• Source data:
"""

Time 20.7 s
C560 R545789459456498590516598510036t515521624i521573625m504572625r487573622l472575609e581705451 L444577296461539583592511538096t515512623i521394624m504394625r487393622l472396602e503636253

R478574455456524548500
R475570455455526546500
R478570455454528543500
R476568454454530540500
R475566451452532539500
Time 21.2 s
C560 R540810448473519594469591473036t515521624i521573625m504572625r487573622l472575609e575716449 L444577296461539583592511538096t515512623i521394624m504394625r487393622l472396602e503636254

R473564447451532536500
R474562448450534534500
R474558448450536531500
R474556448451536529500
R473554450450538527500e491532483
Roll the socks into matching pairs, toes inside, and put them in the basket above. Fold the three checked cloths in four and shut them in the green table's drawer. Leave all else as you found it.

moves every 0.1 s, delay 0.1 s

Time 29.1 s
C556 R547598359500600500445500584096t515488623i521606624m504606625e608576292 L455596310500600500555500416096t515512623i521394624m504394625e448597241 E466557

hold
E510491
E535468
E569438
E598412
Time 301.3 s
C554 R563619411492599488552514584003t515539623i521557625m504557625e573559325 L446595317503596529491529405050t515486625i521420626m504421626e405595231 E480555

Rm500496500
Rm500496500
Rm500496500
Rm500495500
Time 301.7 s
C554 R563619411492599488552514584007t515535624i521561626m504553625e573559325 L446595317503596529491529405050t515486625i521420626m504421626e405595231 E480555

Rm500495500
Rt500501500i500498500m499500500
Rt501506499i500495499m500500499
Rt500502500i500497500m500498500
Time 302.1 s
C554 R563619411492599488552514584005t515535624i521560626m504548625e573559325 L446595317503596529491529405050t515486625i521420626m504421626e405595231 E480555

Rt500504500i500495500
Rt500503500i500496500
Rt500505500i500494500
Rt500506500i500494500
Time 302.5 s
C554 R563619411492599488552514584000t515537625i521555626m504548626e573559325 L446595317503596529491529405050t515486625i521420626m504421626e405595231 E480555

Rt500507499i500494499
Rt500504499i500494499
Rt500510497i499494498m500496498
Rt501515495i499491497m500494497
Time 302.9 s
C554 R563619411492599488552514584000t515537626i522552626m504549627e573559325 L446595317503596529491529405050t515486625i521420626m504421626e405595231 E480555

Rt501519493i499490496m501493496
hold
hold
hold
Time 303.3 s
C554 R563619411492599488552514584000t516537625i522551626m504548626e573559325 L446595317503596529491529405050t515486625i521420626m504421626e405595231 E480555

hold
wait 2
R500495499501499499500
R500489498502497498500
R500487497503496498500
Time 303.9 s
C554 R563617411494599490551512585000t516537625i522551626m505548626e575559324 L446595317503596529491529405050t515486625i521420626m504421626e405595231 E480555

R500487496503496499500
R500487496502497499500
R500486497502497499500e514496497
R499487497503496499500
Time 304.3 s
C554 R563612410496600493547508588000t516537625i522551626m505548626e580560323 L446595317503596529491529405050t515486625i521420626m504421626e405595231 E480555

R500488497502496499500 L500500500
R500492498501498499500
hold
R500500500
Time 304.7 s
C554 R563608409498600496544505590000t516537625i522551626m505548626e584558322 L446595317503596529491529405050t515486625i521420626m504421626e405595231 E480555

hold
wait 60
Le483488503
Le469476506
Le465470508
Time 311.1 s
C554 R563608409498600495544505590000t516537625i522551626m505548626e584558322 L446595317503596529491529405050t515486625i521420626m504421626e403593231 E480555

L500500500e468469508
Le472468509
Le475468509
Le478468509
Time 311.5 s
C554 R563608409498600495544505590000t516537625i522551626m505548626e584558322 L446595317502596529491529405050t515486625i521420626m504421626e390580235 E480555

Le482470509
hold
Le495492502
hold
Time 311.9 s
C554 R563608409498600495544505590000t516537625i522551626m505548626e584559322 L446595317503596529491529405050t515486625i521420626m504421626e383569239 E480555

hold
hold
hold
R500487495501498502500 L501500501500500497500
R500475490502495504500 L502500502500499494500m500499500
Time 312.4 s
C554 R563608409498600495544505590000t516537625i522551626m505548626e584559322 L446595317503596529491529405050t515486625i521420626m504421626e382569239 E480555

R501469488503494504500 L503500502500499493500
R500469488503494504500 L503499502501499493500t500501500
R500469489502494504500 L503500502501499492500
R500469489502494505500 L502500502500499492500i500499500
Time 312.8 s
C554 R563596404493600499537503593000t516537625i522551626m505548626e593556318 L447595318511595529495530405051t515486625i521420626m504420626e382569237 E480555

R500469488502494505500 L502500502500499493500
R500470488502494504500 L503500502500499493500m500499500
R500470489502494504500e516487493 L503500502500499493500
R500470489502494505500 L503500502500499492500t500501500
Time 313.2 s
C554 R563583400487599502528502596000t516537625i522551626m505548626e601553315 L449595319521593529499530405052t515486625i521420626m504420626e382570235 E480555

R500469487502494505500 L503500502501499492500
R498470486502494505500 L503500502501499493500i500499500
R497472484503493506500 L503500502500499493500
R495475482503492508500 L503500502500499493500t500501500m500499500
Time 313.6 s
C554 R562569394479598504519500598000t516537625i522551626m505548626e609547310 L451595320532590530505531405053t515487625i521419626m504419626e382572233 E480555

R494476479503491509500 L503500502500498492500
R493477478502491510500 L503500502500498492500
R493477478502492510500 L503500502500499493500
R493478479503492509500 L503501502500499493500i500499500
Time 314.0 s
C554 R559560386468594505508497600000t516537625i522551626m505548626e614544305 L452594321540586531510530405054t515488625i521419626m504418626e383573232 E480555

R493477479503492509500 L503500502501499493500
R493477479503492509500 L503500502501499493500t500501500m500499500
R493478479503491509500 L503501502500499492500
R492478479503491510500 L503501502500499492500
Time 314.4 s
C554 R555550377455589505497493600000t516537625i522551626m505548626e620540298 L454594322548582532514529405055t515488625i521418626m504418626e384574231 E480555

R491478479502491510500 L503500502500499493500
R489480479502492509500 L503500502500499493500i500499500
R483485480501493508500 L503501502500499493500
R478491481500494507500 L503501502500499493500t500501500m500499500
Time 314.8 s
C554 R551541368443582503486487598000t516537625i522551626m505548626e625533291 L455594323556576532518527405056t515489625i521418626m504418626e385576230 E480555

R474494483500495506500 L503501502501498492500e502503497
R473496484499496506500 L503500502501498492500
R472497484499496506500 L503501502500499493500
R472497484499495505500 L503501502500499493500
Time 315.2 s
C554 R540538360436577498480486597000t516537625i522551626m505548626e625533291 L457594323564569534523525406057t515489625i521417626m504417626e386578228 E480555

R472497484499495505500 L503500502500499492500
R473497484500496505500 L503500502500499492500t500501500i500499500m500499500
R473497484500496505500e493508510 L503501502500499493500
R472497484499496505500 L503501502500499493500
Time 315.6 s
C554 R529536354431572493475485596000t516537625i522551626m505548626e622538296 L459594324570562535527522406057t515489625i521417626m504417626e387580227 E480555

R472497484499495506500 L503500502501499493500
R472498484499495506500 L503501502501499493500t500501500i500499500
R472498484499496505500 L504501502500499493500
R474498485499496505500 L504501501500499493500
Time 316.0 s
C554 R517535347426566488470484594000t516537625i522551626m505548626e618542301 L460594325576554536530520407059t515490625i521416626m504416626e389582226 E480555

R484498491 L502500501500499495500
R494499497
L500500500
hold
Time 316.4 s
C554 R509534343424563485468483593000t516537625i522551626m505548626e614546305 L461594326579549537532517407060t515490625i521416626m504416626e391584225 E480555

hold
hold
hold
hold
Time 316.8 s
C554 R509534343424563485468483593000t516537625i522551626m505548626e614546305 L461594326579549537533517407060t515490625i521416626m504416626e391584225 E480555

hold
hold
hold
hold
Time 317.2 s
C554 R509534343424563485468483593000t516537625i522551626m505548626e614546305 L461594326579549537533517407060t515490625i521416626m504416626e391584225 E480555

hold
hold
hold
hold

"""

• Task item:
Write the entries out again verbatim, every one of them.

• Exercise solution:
Time 20.7 s
C560 R545789459456498590516598510036t515521624i521573625m504572625r487573622l472575609e581705451 L444577296461539583592511538096t515512623i521394624m504394625r487393622l472396602e503636253

R478574455456524548500
R475570455455526546500
R478570455454528543500
R476568454454530540500
R475566451452532539500
Time 21.2 s
C560 R540810448473519594469591473036t515521624i521573625m504572625r487573622l472575609e575716449 L444577296461539583592511538096t515512623i521394624m504394625r487393622l472396602e503636254

R473564447451532536500
R474562448450534534500
R474558448450536531500
R474556448451536529500
R473554450450538527500e491532483
Roll the socks into matching pairs, toes inside, and put them in the basket above. Fold the three checked cloths in four and shut them in the green table's drawer. Leave all else as you found it.

moves every 0.1 s, delay 0.1 s

Time 29.1 s
C556 R547598359500600500445500584096t515488623i521606624m504606625e608576292 L455596310500600500555500416096t515512623i521394624m504394625e448597241 E466557

hold
E510491
E535468
E569438
E598412
Time 301.3 s
C554 R563619411492599488552514584003t515539623i521557625m504557625e573559325 L446595317503596529491529405050t515486625i521420626m504421626e405595231 E480555

Rm500496500
Rm500496500
Rm500496500
Rm500495500
Time 301.7 s
C554 R563619411492599488552514584007t515535624i521561626m504553625e573559325 L446595317503596529491529405050t515486625i521420626m504421626e405595231 E480555

Rm500495500
Rt500501500i500498500m499500500
Rt501506499i500495499m500500499
Rt500502500i500497500m500498500
Time 302.1 s
C554 R563619411492599488552514584005t515535624i521560626m504548625e573559325 L446595317503596529491529405050t515486625i521420626m504421626e405595231 E480555

Rt500504500i500495500
Rt500503500i500496500
Rt500505500i500494500
Rt500506500i500494500
Time 302.5 s
C554 R563619411492599488552514584000t515537625i521555626m504548626e573559325 L446595317503596529491529405050t515486625i521420626m504421626e405595231 E480555

Rt500507499i500494499
Rt500504499i500494499
Rt500510497i499494498m500496498
Rt501515495i499491497m500494497
Time 302.9 s
C554 R563619411492599488552514584000t515537626i522552626m504549627e573559325 L446595317503596529491529405050t515486625i521420626m504421626e405595231 E480555

Rt501519493i499490496m501493496
hold
hold
hold
Time 303.3 s
C554 R563619411492599488552514584000t516537625i522551626m504548626e573559325 L446595317503596529491529405050t515486625i521420626m504421626e405595231 E480555

hold
wait 2
R500495499501499499500
R500489498502497498500
R500487497503496498500
Time 303.9 s
C554 R563617411494599490551512585000t516537625i522551626m505548626e575559324 L446595317503596529491529405050t515486625i521420626m504421626e405595231 E480555

R500487496503496499500
R500487496502497499500
R500486497502497499500e514496497
R499487497503496499500
Time 304.3 s
C554 R563612410496600493547508588000t516537625i522551626m505548626e580560323 L446595317503596529491529405050t515486625i521420626m504421626e405595231 E480555

R500488497502496499500 L500500500
R500492498501498499500
hold
R500500500
Time 304.7 s
C554 R563608409498600496544505590000t516537625i522551626m505548626e584558322 L446595317503596529491529405050t515486625i521420626m504421626e405595231 E480555

hold
wait 60
Le483488503
Le469476506
Le465470508
Time 311.1 s
C554 R563608409498600495544505590000t516537625i522551626m505548626e584558322 L446595317503596529491529405050t515486625i521420626m504421626e403593231 E480555

L500500500e468469508
Le472468509
Le475468509
Le478468509
Time 311.5 s
C554 R563608409498600495544505590000t516537625i522551626m505548626e584558322 L446595317502596529491529405050t515486625i521420626m504421626e390580235 E480555

Le482470509
hold
Le495492502
hold
Time 311.9 s
C554 R563608409498600495544505590000t516537625i522551626m505548626e584559322 L446595317503596529491529405050t515486625i521420626m504421626e383569239 E480555

hold
hold
hold
R500487495501498502500 L501500501500500497500
R500475490502495504500 L502500502500499494500m500499500
Time 312.4 s
C554 R563608409498600495544505590000t516537625i522551626m505548626e584559322 L446595317503596529491529405050t515486625i521420626m504421626e382569239 E480555

R501469488503494504500 L503500502500499493500
R500469488503494504500 L503499502501499493500t500501500
R500469489502494504500 L503500502501499492500
R500469489502494505500 L502500502500499492500i500499500
Time 312.8 s
C554 R563596404493600499537503593000t516537625i522551626m505548626e593556318 L447595318511595529495530405051t515486625i521420626m504420626e382569237 E480555

R500469488502494505500 L502500502500499493500
R500470488502494504500 L503500502500499493500m500499500
R500470489502494504500e516487493 L503500502500499493500
R500470489502494505500 L503500502500499492500t500501500
Time 313.2 s
C554 R563583400487599502528502596000t516537625i522551626m505548626e601553315 L449595319521593529499530405052t515486625i521420626m504420626e382570235 E480555

R500469487502494505500 L503500502501499492500
R498470486502494505500 L503500502501499493500i500499500
R497472484503493506500 L503500502500499493500
R495475482503492508500 L503500502500499493500t500501500m500499500
Time 313.6 s
C554 R562569394479598504519500598000t516537625i522551626m505548626e609547310 L451595320532590530505531405053t515487625i521419626m504419626e382572233 E480555

R494476479503491509500 L503500502500498492500
R493477478502491510500 L503500502500498492500
R493477478502492510500 L503500502500499493500
R493478479503492509500 L503501502500499493500i500499500
Time 314.0 s
C554 R559560386468594505508497600000t516537625i522551626m505548626e614544305 L452594321540586531510530405054t515488625i521419626m504418626e383573232 E480555

R493477479503492509500 L503500502501499493500
R493477479503492509500 L503500502501499493500t500501500m500499500
R493478479503491509500 L503501502500499492500
R492478479503491510500 L503501502500499492500
Time 314.4 s
C554 R555550377455589505497493600000t516537625i522551626m505548626e620540298 L454594322548582532514529405055t515488625i521418626m504418626e384574231 E480555

R491478479502491510500 L503500502500499493500
R489480479502492509500 L503500502500499493500i500499500
R483485480501493508500 L503501502500499493500
R478491481500494507500 L503501502500499493500t500501500m500499500
Time 314.8 s
C554 R551541368443582503486487598000t516537625i522551626m505548626e625533291 L455594323556576532518527405056t515489625i521418626m504418626e385576230 E480555

R474494483500495506500 L503501502501498492500e502503497
R473496484499496506500 L503500502501498492500
R472497484499496506500 L503501502500499493500
R472497484499495505500 L503501502500499493500
Time 315.2 s
C554 R540538360436577498480486597000t516537625i522551626m505548626e625533291 L457594323564569534523525406057t515489625i521417626m504417626e386578228 E480555

R472497484499495505500 L503500502500499492500
R473497484500496505500 L503500502500499492500t500501500i500499500m500499500
R473497484500496505500e493508510 L503501502500499493500
R472497484499496505500 L503501502500499493500
Time 315.6 s
C554 R529536354431572493475485596000t516537625i522551626m505548626e622538296 L459594324570562535527522406057t515489625i521417626m504417626e387580227 E480555

R472497484499495506500 L503500502501499493500
R472498484499495506500 L503501502501499493500t500501500i500499500
R472498484499496505500 L504501502500499493500
R474498485499496505500 L504501501500499493500
Time 316.0 s
C554 R517535347426566488470484594000t516537625i522551626m505548626e618542301 L460594325576554536530520407059t515490625i521416626m504416626e389582226 E480555

R484498491 L502500501500499495500
R494499497
L500500500
hold
Time 316.4 s
C554 R509534343424563485468483593000t516537625i522551626m505548626e614546305 L461594326579549537532517407060t515490625i521416626m504416626e391584225 E480555

hold
hold
hold
hold
Time 316.8 s
C554 R509534343424563485468483593000t516537625i522551626m505548626e614546305 L461594326579549537533517407060t515490625i521416626m504416626e391584225 E480555

hold
hold
hold
hold
Time 317.2 s
C554 R509534343424563485468483593000t516537625i522551626m505548626e614546305 L461594326579549537533517407060t515490625i521416626m504416626e391584225 E480555

hold
hold
hold
hold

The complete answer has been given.